Why Not to Buy Yelp Despite Good Q2 Results
Ashish is a member of The Motley Fool Blog Network -- entries represent the personal opinion of the blogger and are not formally edited.
Yelp (NYSE: YELP) reported solid Q2 earnings ahead of the consensus revenues by ~ $2 million while the GAAP EPS of (0.03) beat the consensus estimates of (0.06). While the results were good, we are still skeptical about the ability of Yelp to compete in the highly fluid environment considering its dependence on Google (NASDAQ: GOOG). As the stock is approaching its lockup expiration date, we believe that the stock prices could fall with large blocks of shares coming into the market and hence we rate this as a sell.
Lockup Expiration threat:
Yelp, at the time of its IPO issued only 8.2 million shares or roughly 13% of the total shares outstanding. Yelp’s 180 day lockup period is scheduled to end on 29 August 2012. As the lockup expiration date of Yelp comes closer, we believe that the stock will be negatively affected by shareholder’s selling similar to its internet peers Groupon (NASDAQ: GRPN), Zynga (NASDAQ: ZNGA) and LinkedIn (NYSE: LNKD), all of which sunk on the expiration date. As this short term negative catalyst is bound to affect the stock going forward, we would like to add that it may be a good time to short the shares now and wait for a strong supply of shares in the market on the expiration date.
|
Company Ticker |
IPO date |
Lockup expiration |
% fall on lockup Expiration date |
|
GRPN |
11 April 2011 |
06 January 2012 |
8.93% |
|
LNKD |
19 March 2011 |
21 November 2011 |
3% |
|
ZNGA |
16 December 2011 |
29 May 2012 |
7.87% |
|
YELP |
02 March 2012 |
29 August 2012 |
? |
Competition from Google and Dependence on Google:
Although the threat from direct competitors such as Yahoo! Local, YP.com, CityGrid and Superpages are low as Yelp holds considerable advantage in terms of its product offering, we believe that on a macro level Yelp faces a huge threat from companies like Google and Groupon, when it comes to acquire Local-business-ad-dollars. Both Google and Groupon enjoy considerable high penetration in local advertising market when compared to Yelp. Google’s Local business reviews product, Google Places poses a significant risk to Yelp as its functionalities are added to the Google Maps product. As Google looks to become a one-stop-solution for mobile location-based-searches, we believe that android users are more likely to use Google places rather than Yelp to find businesses. Apart from that, Yelp’s dependence on Google for its traffic is another negative. Roughly 50% of Yelp’s traffic is driven by Google's unbranded searches (“shoes New York”) with an additional 25% coming from branded search (“shoes New York yelp”). Furthermore, the changes to Google's search algorithm have already seen Yelp results for the unbranded queries move further down the page as Google Places results acquire the top slots.

Source: Google.com and TheAnalystHub.com research
Mobile Monetization still a worry
Even after management indicated that they are seeing more monetization in the mobile searches, we are not fully convinced.

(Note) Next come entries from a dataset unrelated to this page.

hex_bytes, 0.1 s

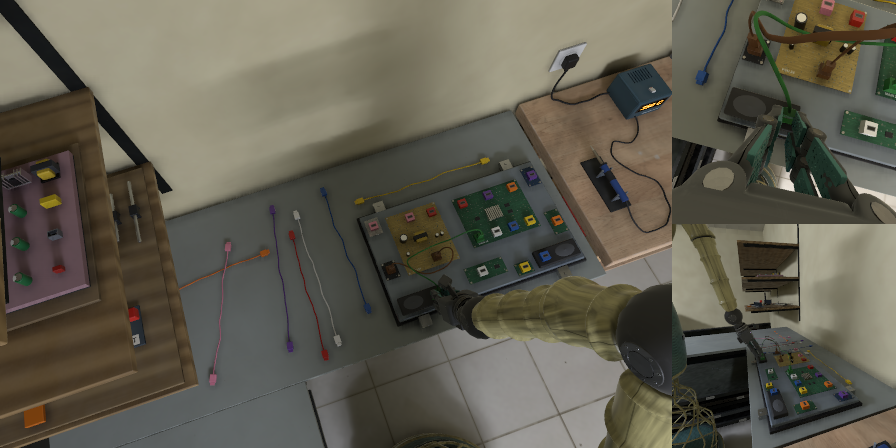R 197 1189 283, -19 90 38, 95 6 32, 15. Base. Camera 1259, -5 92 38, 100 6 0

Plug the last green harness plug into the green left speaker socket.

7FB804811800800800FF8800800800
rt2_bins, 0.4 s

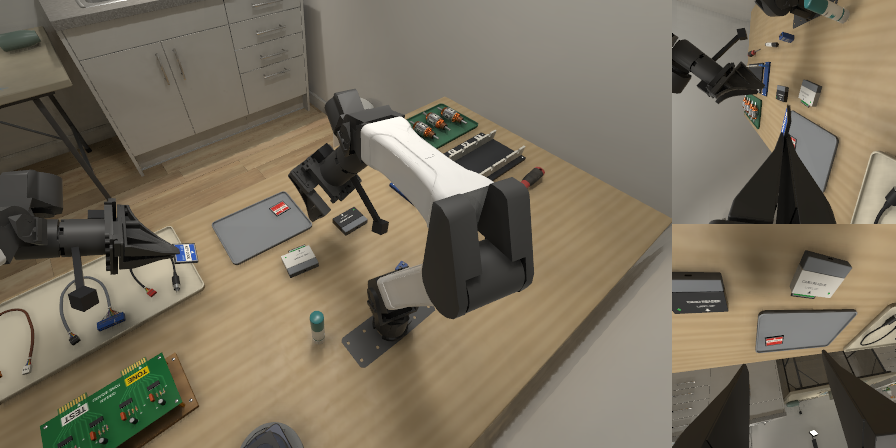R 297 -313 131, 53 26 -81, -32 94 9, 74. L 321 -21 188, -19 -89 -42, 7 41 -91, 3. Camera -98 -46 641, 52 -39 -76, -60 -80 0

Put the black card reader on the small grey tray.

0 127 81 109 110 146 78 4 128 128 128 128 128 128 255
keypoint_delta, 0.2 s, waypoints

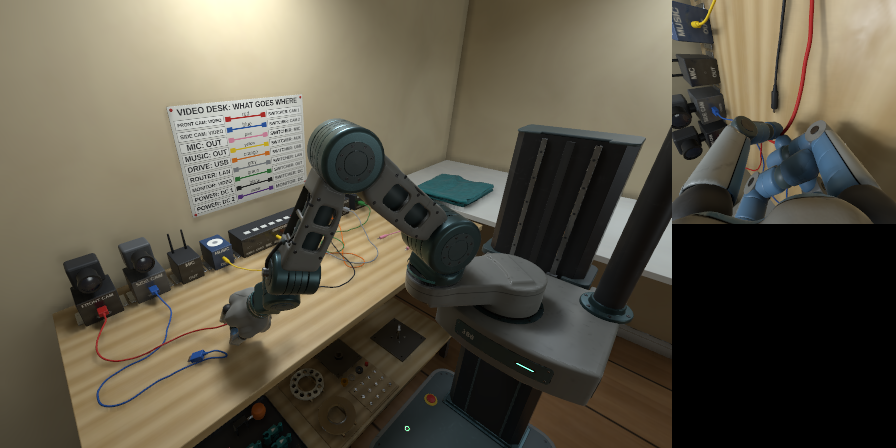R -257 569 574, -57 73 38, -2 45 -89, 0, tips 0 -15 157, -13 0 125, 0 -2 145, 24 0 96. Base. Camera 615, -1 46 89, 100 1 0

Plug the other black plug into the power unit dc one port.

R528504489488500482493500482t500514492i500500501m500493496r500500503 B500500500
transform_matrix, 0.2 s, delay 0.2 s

The management said that mobile monetization is a high priority, but we still wanted to see something material done till now as 40% of the searches on Yelp come from mobile. We have already seen the doom mobile monetization has brought for companies like Facebook and Zynga as they face significant challenges in growing CTRs in comparison to the robust user growth; a discrepancy that Yelp is likely to face as well.
Furthermore, Yelp will likely face an investment ramp in 2012 as it is trying to enter into new international markets. As a new market usually takes two years to monetize according to the standards laid by Yelp, we believe that the expansion will result in additional pressures on the already negative GAAP EPS. As competitive pressures are likely to increase in the near term and a negative catalyst is in place in the form of lockup expiration, we believe that it is a good time to sell Yelp.